今年的第一场台风来袭,B市的天变的阴沉至极。
因为天气,秦臻便没让许阿姨来做饭,打算自己动手解决。
电话里是许阿姨担忧的声音:“你一个人真的可以吗?我还是过来吧,就算台风来了我也可以暂时住下。”

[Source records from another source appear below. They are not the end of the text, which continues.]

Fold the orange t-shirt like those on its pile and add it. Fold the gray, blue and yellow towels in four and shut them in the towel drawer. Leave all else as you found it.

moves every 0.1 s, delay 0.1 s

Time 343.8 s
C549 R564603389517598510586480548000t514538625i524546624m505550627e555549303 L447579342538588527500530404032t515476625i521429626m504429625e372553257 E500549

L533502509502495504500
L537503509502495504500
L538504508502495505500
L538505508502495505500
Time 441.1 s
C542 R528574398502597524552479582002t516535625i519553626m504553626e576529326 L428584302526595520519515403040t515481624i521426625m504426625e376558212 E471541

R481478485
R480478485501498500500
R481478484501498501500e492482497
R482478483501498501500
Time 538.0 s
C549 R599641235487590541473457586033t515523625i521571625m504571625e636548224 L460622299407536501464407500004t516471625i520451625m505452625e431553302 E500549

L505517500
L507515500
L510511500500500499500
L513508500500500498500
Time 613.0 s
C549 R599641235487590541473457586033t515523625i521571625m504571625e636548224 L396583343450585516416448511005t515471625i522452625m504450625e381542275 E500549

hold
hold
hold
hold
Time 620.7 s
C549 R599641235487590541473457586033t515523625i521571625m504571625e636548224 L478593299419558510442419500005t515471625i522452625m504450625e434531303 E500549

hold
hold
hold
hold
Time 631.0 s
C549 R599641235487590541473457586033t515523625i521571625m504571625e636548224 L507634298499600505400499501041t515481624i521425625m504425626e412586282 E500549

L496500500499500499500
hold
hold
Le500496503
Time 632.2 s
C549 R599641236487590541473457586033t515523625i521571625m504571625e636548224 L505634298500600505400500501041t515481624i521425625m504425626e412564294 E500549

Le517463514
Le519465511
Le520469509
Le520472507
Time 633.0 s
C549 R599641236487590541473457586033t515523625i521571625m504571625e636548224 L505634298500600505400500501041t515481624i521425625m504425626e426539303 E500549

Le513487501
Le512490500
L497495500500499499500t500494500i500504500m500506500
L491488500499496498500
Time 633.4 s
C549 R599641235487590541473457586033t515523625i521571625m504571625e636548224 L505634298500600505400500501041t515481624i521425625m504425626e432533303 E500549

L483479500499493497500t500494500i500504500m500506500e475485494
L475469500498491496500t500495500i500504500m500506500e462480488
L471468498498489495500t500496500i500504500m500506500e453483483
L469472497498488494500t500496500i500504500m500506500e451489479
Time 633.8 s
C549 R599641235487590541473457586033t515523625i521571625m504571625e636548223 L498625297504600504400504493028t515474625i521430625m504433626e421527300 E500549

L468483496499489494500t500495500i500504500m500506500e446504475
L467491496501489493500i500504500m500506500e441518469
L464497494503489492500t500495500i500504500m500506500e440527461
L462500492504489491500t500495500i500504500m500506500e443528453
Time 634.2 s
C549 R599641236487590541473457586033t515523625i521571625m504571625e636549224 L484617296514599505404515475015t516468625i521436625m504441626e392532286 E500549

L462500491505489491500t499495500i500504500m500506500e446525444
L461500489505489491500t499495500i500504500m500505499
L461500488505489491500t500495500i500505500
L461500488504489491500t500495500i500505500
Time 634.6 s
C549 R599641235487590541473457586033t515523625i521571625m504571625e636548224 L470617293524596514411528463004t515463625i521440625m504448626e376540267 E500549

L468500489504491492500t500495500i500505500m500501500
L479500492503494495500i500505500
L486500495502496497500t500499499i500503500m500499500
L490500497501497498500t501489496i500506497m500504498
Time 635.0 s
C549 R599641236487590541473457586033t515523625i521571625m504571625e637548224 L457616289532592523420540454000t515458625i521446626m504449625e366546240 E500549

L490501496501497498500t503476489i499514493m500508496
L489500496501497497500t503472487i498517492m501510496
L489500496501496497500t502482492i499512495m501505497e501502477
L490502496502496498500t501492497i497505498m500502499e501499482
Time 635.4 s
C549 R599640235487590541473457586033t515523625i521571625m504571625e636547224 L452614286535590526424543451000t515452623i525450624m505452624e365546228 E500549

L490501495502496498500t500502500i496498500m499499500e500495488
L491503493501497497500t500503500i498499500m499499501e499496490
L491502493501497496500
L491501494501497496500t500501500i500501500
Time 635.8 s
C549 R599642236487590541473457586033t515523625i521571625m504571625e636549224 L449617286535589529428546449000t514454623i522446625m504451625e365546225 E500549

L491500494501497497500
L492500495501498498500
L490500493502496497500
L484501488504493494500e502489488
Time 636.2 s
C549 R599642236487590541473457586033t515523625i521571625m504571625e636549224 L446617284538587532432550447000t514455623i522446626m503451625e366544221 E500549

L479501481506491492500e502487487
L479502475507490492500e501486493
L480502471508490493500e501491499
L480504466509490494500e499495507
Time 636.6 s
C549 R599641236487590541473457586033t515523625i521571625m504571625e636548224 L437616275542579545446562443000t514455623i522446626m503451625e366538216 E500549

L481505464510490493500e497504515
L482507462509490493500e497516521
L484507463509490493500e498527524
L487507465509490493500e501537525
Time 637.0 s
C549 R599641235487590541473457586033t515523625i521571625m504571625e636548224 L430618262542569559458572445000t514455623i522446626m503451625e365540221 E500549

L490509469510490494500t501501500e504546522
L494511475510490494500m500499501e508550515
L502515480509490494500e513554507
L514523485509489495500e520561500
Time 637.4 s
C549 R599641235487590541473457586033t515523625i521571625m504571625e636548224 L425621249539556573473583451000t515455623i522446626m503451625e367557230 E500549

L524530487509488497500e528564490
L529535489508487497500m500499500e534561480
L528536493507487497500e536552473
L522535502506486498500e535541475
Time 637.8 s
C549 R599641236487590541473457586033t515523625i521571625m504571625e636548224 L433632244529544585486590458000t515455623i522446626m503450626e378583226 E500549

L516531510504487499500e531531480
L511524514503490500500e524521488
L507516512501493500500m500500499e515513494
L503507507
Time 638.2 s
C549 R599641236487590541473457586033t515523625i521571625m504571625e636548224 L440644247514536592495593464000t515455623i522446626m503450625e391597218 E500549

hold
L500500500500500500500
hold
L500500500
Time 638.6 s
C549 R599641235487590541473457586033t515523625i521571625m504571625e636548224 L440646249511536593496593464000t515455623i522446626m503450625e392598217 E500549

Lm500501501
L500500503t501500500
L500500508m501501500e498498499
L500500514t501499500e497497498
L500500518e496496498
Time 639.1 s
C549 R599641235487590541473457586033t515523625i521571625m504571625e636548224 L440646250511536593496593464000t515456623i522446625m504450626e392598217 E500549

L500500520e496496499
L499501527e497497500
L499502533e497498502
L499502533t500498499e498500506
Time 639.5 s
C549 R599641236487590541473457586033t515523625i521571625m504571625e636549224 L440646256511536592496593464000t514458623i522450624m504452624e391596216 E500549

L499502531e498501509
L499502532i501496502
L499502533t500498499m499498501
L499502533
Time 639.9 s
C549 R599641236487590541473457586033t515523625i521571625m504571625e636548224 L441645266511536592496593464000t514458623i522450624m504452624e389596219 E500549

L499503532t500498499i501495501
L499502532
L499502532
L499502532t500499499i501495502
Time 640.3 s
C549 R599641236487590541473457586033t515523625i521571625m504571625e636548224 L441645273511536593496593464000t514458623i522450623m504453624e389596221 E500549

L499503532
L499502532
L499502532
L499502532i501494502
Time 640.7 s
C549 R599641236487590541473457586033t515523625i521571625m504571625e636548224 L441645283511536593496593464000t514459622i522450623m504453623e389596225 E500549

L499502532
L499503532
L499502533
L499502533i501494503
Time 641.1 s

秦臻边拿着伞,边笑着说:“不用,我可以,我会做饭的。再说了,你还要照顾家人。”
许阿姨仍旧不放心,千叮咛万嘱咐一番才挂掉电话。
一出门,抬头便是逐渐阴沉的天,秦臻想着要快点,不然一定会被淋湿。
“你好,”秦臻听见后面有人似乎在叫她,一回头是一个梳着马尾,面容清秀的女生。
秦臻回头看她的那一刻,粟孟有一种说不上来的感觉,熟悉又有一丝畏惧。
“有事吗?”秦臻问。
粟孟回过神:“我想问一下,最近的超市怎么走?”
秦臻语气淡淡:“我正要去,一起吧。”
“谢谢,”粟孟和秦臻并肩同行,用余光打量着这个同贺顾相像的女生,“快下雨了,你现在出门吗?”
秦臻目不斜视,只说:“你不一样?”
粟孟察觉到秦臻的冷漠,一路上不再多说,在快到时才开口:“谢谢你,我能不能再请你帮个忙?”
秦臻绕有意思地看向粟孟,问:“什么事?”
粟孟脸颊泛红,踌躇着:“我其实是路痴,可能回去也需要你带我。”
明明不是多管闲事的人,眼前人祈求的眼神,让秦臻并不恼火,她最终点头:“可以,不过我买完东西,你要是还没有出来,我就走了。”
“一定一定,谢谢,”粟孟满眼感激地看着秦臻。
说完,二人在门口分开。
秦臻不是那么的有食欲,随便挑了几样简单的,又拿了一把挂面,便走向收银台,刚好碰到了粟孟。看到粟孟手里的几瓶酒时,秦臻略感惊讶,也没多问。
“你看,我多准时,”粟孟笑着说。
秦臻嗯了一声,将沉默留给了粟孟。
“你不太爱说话?”粟孟好奇地问。
“也许吧,”秦臻往收银台上摆放着东西,随口说。
“我认识一个人,他可爱说话了,很唠叨,他叫贺顾,我的同学,”粟孟笑容愈发灿烂。
秦臻的动作顿了顿,却是不着痕迹,“是吗?”
粟孟眼神深了几分:“对,等下你可以去见见他,多有缘分。”
秦臻付完钱,说:“不用了,快下雨了。”
一路上,二人都未再多说什么,粟孟却在仔细端详着秦臻。
不远处别墅楼的阳台上,正站着几个少年有说有笑,当中的李雁瞥见回来的粟孟,大喊道:“班长!回来了!”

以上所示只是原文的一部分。